Прежде всего — чтобы ты представил себе общую картину (дело в том, что, как выяснится в заключительной части письма, — это важно). Итак: я нахожусь на выдвинутом вперед наблюдательном пункте, то есть в конце недлинного окопа, выведенного к нашей главной траншее перпендикулярно, в сторону неприятельских позиций. Я сменил тут своего предшественника на четыре часа. Моя задача — смотреть и слушать. Стою я на небольшом возвышении, укрывшись за низкой насыпью с бетонированным воронкообразным раструбом для наблюдения. В желобке раструба лежит винтовка, справа на расстоянии вытянутой руки — полевой телефон, слева — сигнальный пистолет.
Те, напротив, — примерно в двухстах метрах от меня, и еще нас разделяют два ряда колючей проволоки, протянутой перед нашими и их окопами.
Пространство между нами — его красиво называют «ничейной землей» (правильней было бы назвать ее «в данный момент ничейной») — ровное и прекрасно просматриваемое, ибо все, что когда-либо на нем росло, давно скошено пальбой с обеих сторон. Кроме того, сейчас светит полная луна, на небе ни тучки, так что любая неожиданность исключена, никакого сюрприза эта ночь мне преподнести не может. А сверху? Порядочной канонады нынешней ночью ожидать не приходится. Как видишь, у меня все условия, чтобы без помех раскрыть перед тобой душу.
Но сперва еще вот что.
Пишу я, будучи обеспокоен смятением, которое в себе обнаружил, и притом знаю, как ты не переносишь в устной и письменной речи отсутствия логики, беспорядка в изложении и тому подобных вещей. Тем не менее в последующих строках тебе, безусловно, придется со всем этим столкнуться. И повторяю: добавь еще мое неумение выразить мысль…
Ну, хватит вступительных тирад, лучше без перехода — прямо к делу.
Речь пойдет о смерти. В мирное время я часто о ней думал, как любой человек, не лишенный воображения (а кто его лишен начисто?). Пытался как можно ближе и с разных сторон с ней познакомиться, постигнуть ее методы и трюки, до конца ее изучить и тем для себя обезвредить.

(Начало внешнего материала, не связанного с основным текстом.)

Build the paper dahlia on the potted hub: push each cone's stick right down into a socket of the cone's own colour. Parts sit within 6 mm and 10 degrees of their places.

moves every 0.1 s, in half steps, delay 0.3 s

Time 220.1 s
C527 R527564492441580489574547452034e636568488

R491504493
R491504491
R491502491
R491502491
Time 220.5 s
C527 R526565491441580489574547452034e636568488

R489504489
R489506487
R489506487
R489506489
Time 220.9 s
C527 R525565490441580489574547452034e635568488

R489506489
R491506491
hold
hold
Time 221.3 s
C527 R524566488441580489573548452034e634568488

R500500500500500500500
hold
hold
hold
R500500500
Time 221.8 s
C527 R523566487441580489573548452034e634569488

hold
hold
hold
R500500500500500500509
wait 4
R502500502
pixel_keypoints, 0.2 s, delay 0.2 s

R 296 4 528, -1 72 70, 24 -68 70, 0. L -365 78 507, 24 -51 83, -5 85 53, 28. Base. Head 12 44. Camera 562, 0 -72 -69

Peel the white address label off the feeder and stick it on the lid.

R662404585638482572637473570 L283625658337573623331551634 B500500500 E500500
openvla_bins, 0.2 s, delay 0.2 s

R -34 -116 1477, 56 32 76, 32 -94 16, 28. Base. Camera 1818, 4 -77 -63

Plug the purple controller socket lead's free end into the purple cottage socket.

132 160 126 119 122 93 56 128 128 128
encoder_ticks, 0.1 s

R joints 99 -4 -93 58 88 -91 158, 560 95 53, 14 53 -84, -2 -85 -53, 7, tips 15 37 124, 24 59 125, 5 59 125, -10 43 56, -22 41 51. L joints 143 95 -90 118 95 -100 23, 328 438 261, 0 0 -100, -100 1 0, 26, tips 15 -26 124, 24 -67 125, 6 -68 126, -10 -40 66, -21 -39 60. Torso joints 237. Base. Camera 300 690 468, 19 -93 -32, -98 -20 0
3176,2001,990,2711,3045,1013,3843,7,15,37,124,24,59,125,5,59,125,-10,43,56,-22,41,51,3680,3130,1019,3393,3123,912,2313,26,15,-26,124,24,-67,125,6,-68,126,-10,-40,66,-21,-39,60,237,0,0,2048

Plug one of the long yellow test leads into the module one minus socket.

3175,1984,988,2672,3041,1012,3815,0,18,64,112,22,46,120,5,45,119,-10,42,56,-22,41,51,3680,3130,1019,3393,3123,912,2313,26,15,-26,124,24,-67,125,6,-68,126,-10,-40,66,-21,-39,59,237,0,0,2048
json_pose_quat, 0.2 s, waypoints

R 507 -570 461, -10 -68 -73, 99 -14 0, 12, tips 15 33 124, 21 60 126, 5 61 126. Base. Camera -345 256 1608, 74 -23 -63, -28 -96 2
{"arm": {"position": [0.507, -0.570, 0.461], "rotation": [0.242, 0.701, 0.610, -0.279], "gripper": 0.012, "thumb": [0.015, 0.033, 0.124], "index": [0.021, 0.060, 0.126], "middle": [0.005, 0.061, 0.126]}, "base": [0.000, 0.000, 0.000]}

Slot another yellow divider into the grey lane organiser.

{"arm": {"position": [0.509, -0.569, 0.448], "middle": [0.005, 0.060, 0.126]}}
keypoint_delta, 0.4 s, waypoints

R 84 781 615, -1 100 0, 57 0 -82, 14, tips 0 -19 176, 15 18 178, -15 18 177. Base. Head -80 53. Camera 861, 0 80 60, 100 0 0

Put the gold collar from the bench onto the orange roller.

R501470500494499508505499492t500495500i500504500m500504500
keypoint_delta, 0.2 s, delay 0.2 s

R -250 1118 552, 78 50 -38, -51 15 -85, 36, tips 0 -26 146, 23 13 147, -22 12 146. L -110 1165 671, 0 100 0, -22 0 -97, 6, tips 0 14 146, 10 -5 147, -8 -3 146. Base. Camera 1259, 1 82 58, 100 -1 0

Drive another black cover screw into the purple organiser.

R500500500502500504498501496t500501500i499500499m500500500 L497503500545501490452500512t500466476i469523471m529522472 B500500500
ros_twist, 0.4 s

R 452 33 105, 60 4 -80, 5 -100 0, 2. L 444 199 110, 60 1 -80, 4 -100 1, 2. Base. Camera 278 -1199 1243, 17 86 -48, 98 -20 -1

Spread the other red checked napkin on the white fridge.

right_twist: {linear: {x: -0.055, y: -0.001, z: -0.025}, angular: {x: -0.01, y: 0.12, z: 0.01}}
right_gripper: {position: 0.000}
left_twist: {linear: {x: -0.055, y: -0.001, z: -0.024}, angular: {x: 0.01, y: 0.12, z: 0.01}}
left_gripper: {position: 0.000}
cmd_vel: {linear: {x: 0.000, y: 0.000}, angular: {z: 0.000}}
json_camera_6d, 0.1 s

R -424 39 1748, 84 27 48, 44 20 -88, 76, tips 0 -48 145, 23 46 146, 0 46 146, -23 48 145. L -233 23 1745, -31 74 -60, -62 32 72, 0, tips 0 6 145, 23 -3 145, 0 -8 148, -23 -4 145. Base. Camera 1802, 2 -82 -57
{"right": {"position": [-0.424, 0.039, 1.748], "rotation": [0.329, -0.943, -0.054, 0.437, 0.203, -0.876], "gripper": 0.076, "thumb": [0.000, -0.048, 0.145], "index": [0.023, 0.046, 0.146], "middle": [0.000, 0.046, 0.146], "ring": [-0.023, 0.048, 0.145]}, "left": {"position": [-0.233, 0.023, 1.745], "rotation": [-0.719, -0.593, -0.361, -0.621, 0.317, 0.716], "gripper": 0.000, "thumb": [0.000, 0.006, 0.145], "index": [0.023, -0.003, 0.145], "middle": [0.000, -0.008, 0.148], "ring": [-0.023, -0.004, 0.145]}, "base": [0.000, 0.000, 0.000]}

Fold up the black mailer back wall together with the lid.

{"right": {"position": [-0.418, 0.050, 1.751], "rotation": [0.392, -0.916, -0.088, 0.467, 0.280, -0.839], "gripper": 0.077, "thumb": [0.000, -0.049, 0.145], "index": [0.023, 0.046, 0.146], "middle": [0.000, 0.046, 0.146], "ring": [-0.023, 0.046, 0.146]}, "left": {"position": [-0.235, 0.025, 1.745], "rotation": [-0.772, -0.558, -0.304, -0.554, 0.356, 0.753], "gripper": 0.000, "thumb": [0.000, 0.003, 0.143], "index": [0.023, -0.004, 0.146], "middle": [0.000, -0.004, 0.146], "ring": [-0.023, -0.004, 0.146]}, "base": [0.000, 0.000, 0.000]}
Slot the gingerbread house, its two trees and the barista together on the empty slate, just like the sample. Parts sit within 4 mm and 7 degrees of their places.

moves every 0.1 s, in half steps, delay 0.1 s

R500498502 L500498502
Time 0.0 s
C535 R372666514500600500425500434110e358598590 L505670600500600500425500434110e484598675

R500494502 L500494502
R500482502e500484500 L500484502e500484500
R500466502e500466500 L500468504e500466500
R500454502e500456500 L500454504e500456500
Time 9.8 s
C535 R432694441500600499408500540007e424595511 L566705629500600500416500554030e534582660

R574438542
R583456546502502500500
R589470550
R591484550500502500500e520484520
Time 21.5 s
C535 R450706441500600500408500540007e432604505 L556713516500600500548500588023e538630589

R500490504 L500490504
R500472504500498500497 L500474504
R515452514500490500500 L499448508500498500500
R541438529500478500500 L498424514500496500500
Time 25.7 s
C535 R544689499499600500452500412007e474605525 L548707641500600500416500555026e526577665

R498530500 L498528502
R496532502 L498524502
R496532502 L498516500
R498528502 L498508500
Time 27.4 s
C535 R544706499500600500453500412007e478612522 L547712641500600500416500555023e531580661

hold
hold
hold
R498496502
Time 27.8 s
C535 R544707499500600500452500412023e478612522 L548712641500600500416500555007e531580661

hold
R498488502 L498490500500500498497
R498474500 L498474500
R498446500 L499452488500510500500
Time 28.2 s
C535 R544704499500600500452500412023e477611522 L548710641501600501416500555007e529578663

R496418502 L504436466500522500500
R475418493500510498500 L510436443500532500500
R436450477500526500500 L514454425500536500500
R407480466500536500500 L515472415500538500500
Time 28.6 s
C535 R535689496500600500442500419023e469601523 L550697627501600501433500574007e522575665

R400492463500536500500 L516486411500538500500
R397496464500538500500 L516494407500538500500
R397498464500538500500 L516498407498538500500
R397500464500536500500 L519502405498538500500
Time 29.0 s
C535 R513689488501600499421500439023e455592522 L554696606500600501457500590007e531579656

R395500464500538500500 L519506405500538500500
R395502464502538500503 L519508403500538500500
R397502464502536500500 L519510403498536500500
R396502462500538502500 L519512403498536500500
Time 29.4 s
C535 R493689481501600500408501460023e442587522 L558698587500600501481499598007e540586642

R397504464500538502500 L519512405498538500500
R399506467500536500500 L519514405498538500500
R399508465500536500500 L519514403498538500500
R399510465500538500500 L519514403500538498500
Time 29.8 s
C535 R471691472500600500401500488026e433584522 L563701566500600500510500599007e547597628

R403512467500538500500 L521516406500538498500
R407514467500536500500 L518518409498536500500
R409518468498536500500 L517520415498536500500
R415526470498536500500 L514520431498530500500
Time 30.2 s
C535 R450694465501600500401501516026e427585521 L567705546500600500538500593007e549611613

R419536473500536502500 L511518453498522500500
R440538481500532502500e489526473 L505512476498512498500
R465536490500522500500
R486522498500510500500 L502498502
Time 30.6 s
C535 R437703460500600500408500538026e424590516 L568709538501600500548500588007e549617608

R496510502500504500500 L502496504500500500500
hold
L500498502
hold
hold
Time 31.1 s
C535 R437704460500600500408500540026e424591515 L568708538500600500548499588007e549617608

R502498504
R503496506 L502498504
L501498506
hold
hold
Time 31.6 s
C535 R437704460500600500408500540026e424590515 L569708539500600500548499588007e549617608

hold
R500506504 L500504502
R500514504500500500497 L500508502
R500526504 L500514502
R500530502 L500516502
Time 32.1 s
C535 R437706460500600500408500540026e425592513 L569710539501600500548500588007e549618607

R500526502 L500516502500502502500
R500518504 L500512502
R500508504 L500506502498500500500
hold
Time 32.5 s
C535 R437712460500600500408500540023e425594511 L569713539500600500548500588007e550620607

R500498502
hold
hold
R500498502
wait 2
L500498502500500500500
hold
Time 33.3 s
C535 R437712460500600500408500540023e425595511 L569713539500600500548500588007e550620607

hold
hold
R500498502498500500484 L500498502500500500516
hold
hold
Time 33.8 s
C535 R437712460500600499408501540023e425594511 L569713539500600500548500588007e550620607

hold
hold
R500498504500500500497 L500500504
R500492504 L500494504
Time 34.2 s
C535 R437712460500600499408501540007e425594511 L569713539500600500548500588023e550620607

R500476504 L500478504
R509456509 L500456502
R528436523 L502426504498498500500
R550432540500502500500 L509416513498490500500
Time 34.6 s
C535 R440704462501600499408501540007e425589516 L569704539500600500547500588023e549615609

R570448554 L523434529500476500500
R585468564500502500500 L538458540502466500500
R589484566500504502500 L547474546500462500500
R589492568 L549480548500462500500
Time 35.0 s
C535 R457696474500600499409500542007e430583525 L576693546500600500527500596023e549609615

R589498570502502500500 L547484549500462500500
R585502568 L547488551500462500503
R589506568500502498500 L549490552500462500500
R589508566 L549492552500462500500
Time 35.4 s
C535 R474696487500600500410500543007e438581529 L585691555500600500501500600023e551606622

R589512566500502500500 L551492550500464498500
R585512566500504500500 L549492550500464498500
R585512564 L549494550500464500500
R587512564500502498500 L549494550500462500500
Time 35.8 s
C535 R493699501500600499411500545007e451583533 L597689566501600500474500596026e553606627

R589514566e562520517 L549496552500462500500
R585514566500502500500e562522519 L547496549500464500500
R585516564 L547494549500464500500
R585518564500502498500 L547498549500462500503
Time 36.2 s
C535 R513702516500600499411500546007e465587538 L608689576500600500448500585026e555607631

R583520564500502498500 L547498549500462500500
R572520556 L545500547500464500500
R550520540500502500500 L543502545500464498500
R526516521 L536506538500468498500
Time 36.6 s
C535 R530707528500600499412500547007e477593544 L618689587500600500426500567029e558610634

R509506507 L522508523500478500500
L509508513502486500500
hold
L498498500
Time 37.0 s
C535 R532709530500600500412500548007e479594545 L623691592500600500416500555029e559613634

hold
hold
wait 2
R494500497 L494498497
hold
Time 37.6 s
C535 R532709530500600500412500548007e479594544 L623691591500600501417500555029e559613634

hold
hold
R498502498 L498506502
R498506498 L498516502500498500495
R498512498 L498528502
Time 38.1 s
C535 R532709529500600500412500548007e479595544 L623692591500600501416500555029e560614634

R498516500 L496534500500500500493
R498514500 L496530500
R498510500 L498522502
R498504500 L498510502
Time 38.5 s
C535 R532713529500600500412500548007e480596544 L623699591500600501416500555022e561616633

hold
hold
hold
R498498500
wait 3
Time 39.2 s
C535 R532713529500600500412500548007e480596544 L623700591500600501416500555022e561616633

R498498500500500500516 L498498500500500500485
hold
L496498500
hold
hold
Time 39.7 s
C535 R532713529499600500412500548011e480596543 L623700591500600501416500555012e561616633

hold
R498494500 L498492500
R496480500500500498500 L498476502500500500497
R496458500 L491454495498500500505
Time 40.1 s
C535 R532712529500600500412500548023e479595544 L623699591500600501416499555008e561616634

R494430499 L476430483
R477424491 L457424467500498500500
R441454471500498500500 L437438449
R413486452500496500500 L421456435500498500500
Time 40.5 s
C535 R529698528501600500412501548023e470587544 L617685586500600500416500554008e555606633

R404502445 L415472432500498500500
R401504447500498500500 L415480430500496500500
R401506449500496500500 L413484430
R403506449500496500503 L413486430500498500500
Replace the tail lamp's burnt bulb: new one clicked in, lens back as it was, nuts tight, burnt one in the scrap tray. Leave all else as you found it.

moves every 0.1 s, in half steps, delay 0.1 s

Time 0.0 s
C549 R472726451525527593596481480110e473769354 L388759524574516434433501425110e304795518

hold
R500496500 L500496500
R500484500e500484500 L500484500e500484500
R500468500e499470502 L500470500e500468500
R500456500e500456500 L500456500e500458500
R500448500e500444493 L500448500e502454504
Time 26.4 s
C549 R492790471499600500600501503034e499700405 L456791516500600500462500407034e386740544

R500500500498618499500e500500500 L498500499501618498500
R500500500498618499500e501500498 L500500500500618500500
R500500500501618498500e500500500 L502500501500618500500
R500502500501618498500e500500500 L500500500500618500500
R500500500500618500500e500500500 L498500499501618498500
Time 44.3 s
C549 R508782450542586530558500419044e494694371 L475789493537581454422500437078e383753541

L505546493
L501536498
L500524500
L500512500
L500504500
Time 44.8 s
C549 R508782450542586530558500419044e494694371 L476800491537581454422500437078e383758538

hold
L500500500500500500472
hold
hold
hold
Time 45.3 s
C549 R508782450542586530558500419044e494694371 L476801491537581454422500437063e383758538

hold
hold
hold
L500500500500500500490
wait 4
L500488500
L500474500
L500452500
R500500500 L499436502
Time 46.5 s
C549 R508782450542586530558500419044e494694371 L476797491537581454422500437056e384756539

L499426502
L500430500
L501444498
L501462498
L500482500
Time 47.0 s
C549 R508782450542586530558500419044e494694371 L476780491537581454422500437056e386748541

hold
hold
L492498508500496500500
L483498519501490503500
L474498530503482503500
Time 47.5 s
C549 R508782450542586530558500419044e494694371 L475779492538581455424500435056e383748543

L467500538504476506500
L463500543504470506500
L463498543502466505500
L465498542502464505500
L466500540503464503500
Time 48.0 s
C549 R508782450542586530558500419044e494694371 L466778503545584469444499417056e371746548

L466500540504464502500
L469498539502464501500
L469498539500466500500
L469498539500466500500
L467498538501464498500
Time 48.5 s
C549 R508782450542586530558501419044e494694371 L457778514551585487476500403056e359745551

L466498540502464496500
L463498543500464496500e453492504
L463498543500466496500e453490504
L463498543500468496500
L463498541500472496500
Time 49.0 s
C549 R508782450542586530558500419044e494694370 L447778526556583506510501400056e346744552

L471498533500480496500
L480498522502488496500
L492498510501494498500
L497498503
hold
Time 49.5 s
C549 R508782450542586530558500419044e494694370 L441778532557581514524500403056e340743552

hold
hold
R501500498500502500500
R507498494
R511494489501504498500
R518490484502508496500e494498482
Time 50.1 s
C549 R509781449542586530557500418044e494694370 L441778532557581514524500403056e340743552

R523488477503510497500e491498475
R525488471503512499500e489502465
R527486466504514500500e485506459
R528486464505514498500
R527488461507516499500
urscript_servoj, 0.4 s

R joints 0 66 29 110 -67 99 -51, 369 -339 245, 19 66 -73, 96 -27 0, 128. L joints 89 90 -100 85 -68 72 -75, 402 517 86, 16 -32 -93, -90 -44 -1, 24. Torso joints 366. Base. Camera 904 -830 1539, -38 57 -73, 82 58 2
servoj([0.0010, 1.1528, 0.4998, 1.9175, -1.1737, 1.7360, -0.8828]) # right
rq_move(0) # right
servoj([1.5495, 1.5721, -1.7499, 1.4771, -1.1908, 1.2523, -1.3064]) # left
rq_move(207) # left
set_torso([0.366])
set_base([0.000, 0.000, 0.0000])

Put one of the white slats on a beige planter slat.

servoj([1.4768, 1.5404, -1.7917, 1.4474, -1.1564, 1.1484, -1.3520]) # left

Разумеется, я не был столь безрассуден, чтобы надеяться, будто тем самым лишу ее последнего слова. Но все же старался биологически приблизить ее к себе и обосновать, чтобы в конце концов она слилась с самой жизнью как ее естественное завершение, просто как одна из ее сторон, хоть и неприятная, но настолько самоочевидная и будничная, что давно утратила грозный ореол исключительности.